From a reader:
While I commend your effort to attempt to trace cultures through historical documents, I have some major issues with describing the Scythians as a Semetic group. They were a matriarchal society with a known pantheon of gods and goddesses. Cultures and cultural traditions do change over time, but it is hard to imagine that in the course of a “diaspora” these people transformed the fundamental structure of their religion and society. Also, the rich archeological record shows a much stronger link to nomadic herders of the Eurasian steppes. It is disturbing to me as a researcher to read works that willfully ignore information which does not conform to preconceived notions.
Sarah
My response:
Sarah,
I think I understand where our perceptual differences about the Scythians lie. Herodotus wrote that there were two kinds of “Scythians.” There were the very uncivilized Turanian Scythians and the Sacae Scythians which the Greeks regarded as very civilized and refined. Indeed, Herodotus calls the Turanian Scyths “the stupidest of men.” The “Sace-ae” Scythians had upon them the name of Issac, as Genesis 21:12 prophesied would always be affixed upon the birthright descendants of Abraham. I think you were referring to the Turanian Scythians and my books discuss the Sacae Scythians.

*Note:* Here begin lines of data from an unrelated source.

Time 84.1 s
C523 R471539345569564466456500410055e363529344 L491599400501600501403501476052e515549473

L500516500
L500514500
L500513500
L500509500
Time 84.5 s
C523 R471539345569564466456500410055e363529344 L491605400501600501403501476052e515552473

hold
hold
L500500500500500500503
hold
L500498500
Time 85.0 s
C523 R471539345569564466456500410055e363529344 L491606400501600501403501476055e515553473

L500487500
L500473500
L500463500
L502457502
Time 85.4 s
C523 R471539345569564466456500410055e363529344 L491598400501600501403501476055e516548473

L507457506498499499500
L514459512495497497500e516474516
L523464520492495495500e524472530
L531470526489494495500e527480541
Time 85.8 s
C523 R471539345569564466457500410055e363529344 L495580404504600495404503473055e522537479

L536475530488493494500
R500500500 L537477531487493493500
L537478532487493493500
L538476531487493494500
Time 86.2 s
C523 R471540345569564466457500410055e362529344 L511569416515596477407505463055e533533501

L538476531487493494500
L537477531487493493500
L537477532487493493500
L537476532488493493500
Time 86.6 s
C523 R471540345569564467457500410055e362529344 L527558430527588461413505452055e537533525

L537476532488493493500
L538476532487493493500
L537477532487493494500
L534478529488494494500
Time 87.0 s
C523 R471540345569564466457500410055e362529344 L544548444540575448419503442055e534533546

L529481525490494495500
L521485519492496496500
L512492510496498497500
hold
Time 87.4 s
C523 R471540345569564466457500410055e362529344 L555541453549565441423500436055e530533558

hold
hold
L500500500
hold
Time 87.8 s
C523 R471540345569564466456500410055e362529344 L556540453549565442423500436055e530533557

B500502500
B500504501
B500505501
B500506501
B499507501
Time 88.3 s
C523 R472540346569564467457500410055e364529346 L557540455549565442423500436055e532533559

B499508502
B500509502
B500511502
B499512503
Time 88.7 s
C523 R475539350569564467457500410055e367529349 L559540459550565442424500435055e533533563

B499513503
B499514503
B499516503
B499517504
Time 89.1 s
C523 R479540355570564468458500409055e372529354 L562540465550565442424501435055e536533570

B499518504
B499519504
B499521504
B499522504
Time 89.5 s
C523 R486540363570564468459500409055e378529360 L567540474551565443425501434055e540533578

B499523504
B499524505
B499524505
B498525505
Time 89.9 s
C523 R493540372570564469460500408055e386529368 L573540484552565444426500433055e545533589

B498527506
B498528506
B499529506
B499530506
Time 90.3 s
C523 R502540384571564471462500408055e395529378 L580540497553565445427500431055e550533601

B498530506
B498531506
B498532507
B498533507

There is a second difference. The Scythians by the Black Sea were Israelites who evaded the Assyrian captivity and God sent a favorable message to them in Jeremiah 3:11-12. These Scythians, located straight “north” of Jerusalem, scrupulously avoided idolatry and swine, a fact attested to by Greek historians. II Esdras 13 also discusses these Israelites who escaped the Assyrian captivity and traveled north of the Euphrates River toward the Black Sea. However, the Israelites who did go into the Assyrian captivity were sun-worshipers and had idolatrous customs. They still had those customs when the fall of the Assyrian Empire allowed them to migrate to a new location east of the Caspian Sea. These sun-worshiping Scythians were the ones who annihilated the Persian army under Persian King Cyrus the Great in 530 B.C.